My default position when I started looking into peanut allergies was that exposure to potential allergens (particularly the ones outside our evolutionary heritage) would sensitize children to that allergen in the future. Eliezer once described changing your mind as the penultimate technique of rationality, and I always enjoy the opportunity to stretch that particular muscle. But I’m getting ahead of myself here…

Peanut allergies are one of the most common, and yet also most severe, food allergies. It tends to begin very early (unlike seafood allergies), and persist throughout life (unlike milk and soy allergies). The incidence is hard to measure, but potentially up to a few percent of the population will suffer from them over time. This may not seem large in an absolute sense, but it is one of the more common diseases, and is potentially fatal, requiring extensive lifestyle modification to avoid exposure. Allergies themselves, in one form or another, are much more common and often annoying, so if any underlying mechanism can be revealed and averted, so much the better.

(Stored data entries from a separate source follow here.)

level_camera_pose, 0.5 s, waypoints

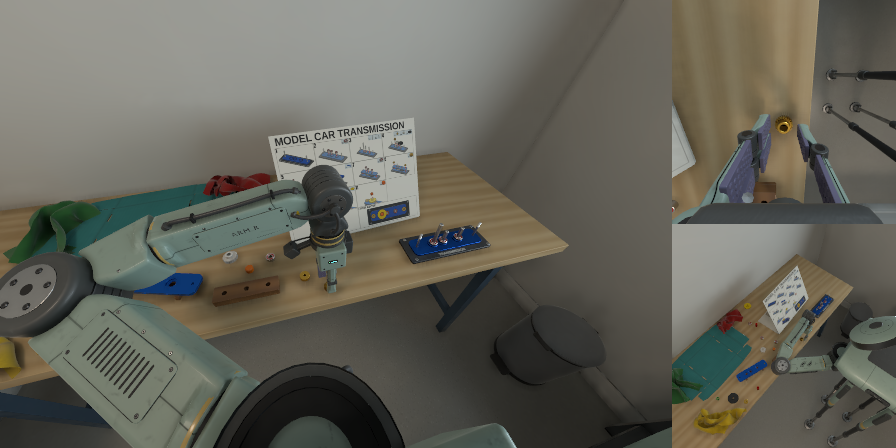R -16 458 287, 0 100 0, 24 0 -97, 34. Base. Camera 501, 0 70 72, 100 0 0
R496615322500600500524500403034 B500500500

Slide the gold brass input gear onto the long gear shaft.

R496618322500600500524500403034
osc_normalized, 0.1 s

I am involved with a small rationality and parenting mailing list, and in one thread I casually mentioned that we planned to exclusively breastfeed through 6 months, in part because of allergies. The benefits of (in some cases exclusive) breastfeeding are well established, and the WHO recommends exclusive breastfeeding up through 6 months. Furthermore hunter-gatherers don’t seem to supplement food until at least 6 months of age. That part is not so controversial. But I offhandedly said I’d heard the advice to avoid allergenic foods until two years of age. That prompted a response. Particularly a link to this paper.

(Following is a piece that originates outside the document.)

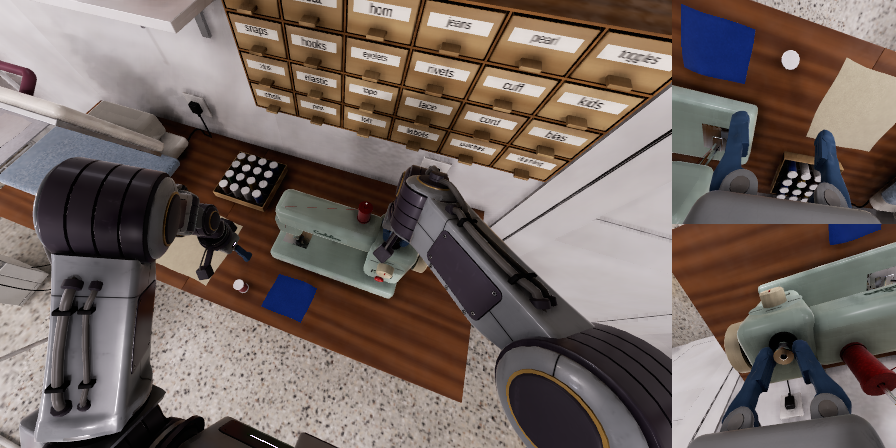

To summarize the methodology, the researchers sent out surveys to a few thousand Jewish families in Israel and the UK, asking them about their weaning behavior and incidence of various allergies and other atopic disease. They had some very stark findings.

[Update: the randomized controlled trials I mentioned were coming have finally started to arrive – and the LEAP study from the UK finds a dramatic 81% decrease in peanut allergies from early exposure.]